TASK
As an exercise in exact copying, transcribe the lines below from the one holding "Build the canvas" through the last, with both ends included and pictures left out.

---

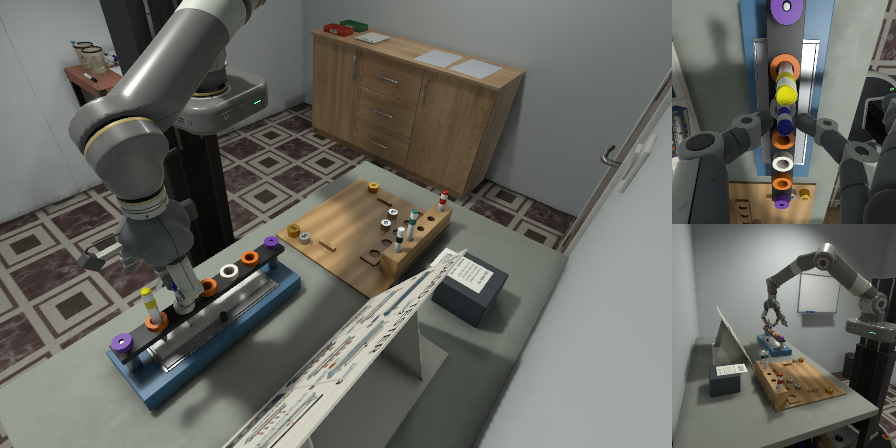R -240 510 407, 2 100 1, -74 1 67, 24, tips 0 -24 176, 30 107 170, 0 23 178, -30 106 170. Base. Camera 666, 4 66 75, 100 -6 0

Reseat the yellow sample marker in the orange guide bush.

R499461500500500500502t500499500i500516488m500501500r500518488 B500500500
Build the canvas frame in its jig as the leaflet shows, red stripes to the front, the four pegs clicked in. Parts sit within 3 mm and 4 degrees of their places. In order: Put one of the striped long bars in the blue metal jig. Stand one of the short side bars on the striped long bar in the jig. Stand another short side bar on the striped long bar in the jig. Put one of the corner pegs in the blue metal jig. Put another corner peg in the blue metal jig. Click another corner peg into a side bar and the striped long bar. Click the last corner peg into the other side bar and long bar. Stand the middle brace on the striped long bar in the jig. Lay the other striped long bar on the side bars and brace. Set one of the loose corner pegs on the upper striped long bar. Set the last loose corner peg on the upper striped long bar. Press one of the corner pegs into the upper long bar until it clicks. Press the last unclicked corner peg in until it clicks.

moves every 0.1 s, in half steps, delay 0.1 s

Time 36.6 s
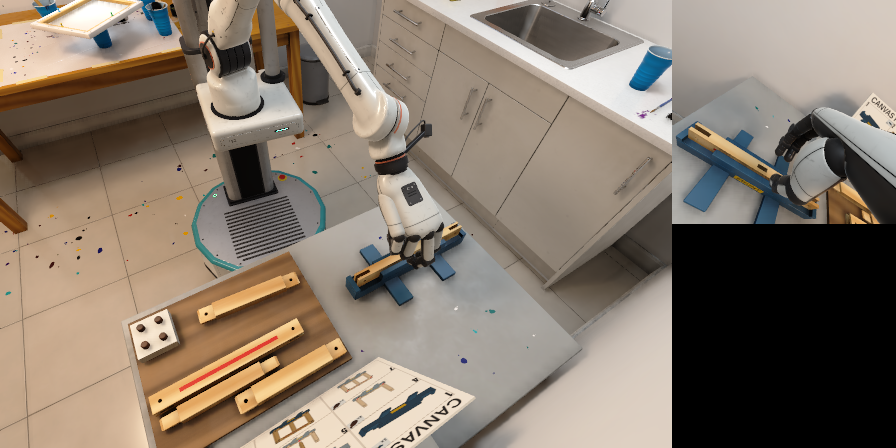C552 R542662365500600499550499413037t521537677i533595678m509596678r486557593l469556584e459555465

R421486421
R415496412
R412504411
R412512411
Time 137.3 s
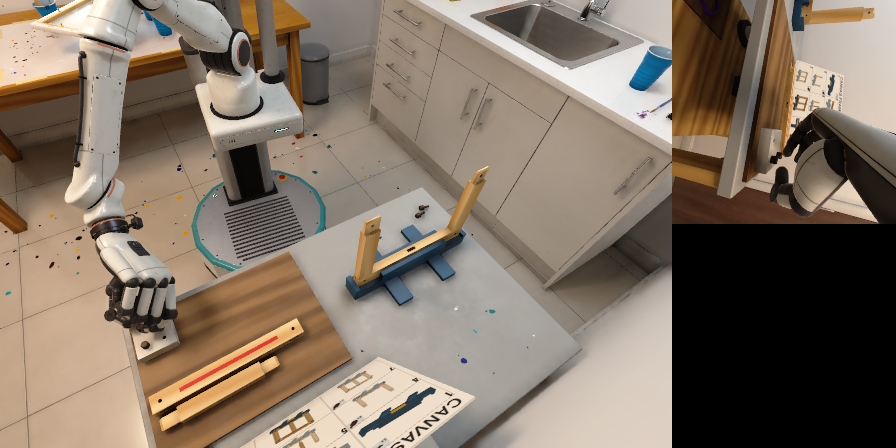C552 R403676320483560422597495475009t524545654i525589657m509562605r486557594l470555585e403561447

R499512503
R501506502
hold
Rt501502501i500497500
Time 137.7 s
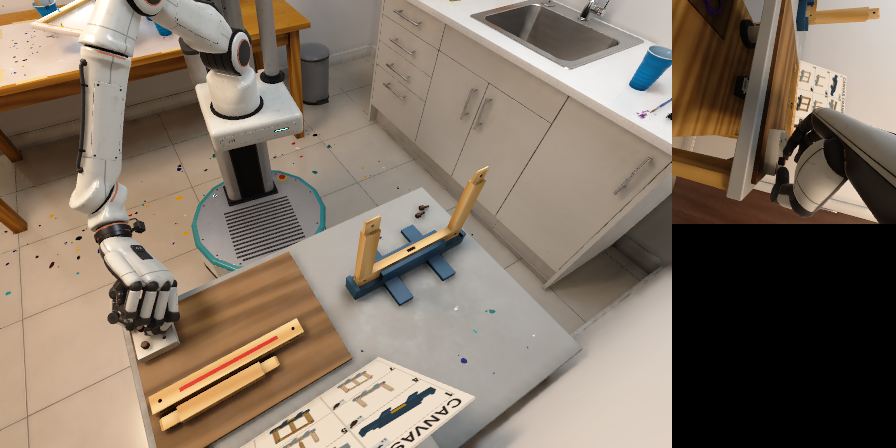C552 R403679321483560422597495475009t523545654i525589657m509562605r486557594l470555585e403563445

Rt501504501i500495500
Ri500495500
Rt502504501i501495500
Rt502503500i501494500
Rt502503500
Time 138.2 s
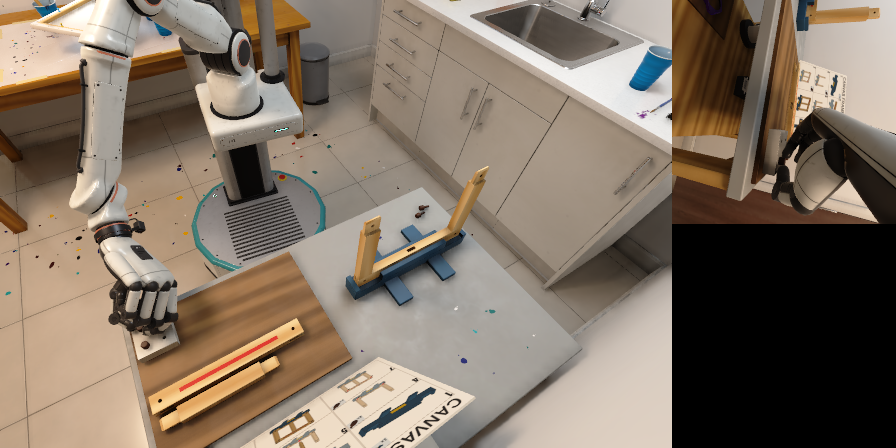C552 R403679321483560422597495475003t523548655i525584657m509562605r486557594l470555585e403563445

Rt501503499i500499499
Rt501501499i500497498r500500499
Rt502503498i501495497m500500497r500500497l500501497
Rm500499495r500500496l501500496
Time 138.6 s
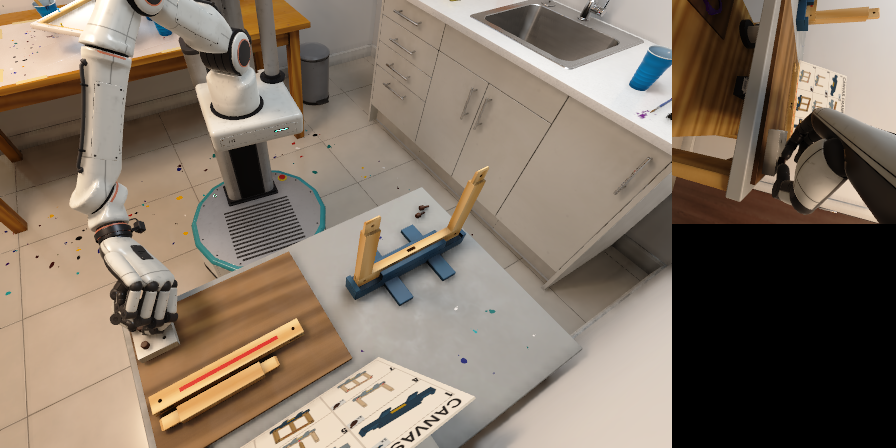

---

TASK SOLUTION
Build the canvas frame in its jig as the leaflet shows, red stripes to the front, the four pegs clicked in. Parts sit within 3 mm and 4 degrees of their places. In order: Put one of the striped long bars in the blue metal jig. Stand one of the short side bars on the striped long bar in the jig. Stand another short side bar on the striped long bar in the jig. Put one of the corner pegs in the blue metal jig. Put another corner peg in the blue metal jig. Click another corner peg into a side bar and the striped long bar. Click the last corner peg into the other side bar and long bar. Stand the middle brace on the striped long bar in the jig. Lay the other striped long bar on the side bars and brace. Set one of the loose corner pegs on the upper striped long bar. Set the last loose corner peg on the upper striped long bar. Press one of the corner pegs into the upper long bar until it clicks. Press the last unclicked corner peg in until it clicks.

moves every 0.1 s, in half steps, delay 0.1 s

Time 36.6 s
C552 R542662365500600499550499413037t521537677i533595678m509596678r486557593l469556584e459555465

R421486421
R415496412
R412504411
R412512411
Time 137.3 s
C552 R403676320483560422597495475009t524545654i525589657m509562605r486557594l470555585e403561447

R499512503
R501506502
hold
Rt501502501i500497500
Time 137.7 s
C552 R403679321483560422597495475009t523545654i525589657m509562605r486557594l470555585e403563445

Rt501504501i500495500
Ri500495500
Rt502504501i501495500
Rt502503500i501494500
Rt502503500
Time 138.2 s
C552 R403679321483560422597495475003t523548655i525584657m509562605r486557594l470555585e403563445

Rt501503499i500499499
Rt501501499i500497498r500500499
Rt502503498i501495497m500500497r500500497l500501497
Rm500499495r500500496l501500496
Time 138.6 s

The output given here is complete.